The Sports Minister has encouraged the Protestant community to become involved in Gaelic Games.



Caral Ni Chuilin says that it should not matter what colour, creed, religion or sex you are, insisting that if you want to play a particular sport, you should do so.

The Queen may have been a guest of the GAA at Croke Park recently, but many Protestants throughout the country would still see the GAA as being off limits.

Ni Chuilin says she would like to see that change, however, adding that the GAA deserve high praise for showing strong leadership in recent times, pointing to how the association acted after the murder of young PSNI officer Ronan Kerr, who himself was a keen GAA player.

It was 10 years ago that the GAA abolished the controversial Rule 21 which banned members of the British security forces from playing the sport.

“I think the GAA has come a long way,” said the Minister for Sport.

“Change is never easy, even if instinctively in your gut you know it is the right thing to do.
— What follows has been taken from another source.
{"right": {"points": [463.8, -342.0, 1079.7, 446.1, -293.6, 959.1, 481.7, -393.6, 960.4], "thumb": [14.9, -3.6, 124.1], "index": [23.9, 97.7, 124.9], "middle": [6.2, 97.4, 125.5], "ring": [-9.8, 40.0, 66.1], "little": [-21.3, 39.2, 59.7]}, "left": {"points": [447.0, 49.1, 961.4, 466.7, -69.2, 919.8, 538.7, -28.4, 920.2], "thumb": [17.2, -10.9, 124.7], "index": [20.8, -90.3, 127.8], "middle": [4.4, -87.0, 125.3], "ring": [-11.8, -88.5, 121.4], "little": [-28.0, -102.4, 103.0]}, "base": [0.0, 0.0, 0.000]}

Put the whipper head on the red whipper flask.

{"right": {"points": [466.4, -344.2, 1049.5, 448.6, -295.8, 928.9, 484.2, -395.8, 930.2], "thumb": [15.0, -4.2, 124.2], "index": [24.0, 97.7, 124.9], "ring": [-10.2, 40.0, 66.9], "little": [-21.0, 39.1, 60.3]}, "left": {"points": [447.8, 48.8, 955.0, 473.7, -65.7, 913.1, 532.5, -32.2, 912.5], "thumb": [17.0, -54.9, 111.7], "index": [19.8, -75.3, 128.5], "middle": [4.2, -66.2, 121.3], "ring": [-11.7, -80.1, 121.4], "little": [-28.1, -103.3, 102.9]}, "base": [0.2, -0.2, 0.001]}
They have shown real leadership, most recently when Ronan Kerr was killed, and should be commended for that.

“The GAA is the biggest voluntarily organisation in sport and they have done, and continue to do, a great job in their communities which is hugely important.

“I would also encourage the Protestant community to get involved in the GAA.

“It’s my belief that you shouldn’t know who anyone is when they are playing for a team. You are involved because you are passionate about it and whatever your, gender, religion or whatever you should be able to play it.

“I would like to see more people involved in GAA because it is great organisation.”

Ni Chuilin is a big fan of the Antrim football and hurling sides, though her hero comes from camogie.

“My sporting hero would be Jane Adams, the Antrim camogie player.

“She’s a true legend in my mind and is an inspiring figure. She is a young woman, brilliant at her sport, captain of her team and you can see she is well respected by her team-mates, the county board and other players and officials across the country.

“I don’t think enough women are visible in sport.

“And I don’t believe the Antrim camogie team get the credit they deserve for all that they have achieved.”

Another hero for the New Lodge woman is a sporting star who lived beside her when she was growing up, boxing great Paddy Fitzsimmons, who competed in the 1964 Olympics and is now head coach at the Dockers Club.

She says: “It’s what he has done on the ground that has impressed me, the hard stuff, the cross-community stuff and dangerous stuff. For me it’s more what you do off the pitch or out of the ring than what you do on it or in it.

“You may have 60 minutes or 90 minutes to play but it’s the days, months and years of mentoring and supporting people that is more important.”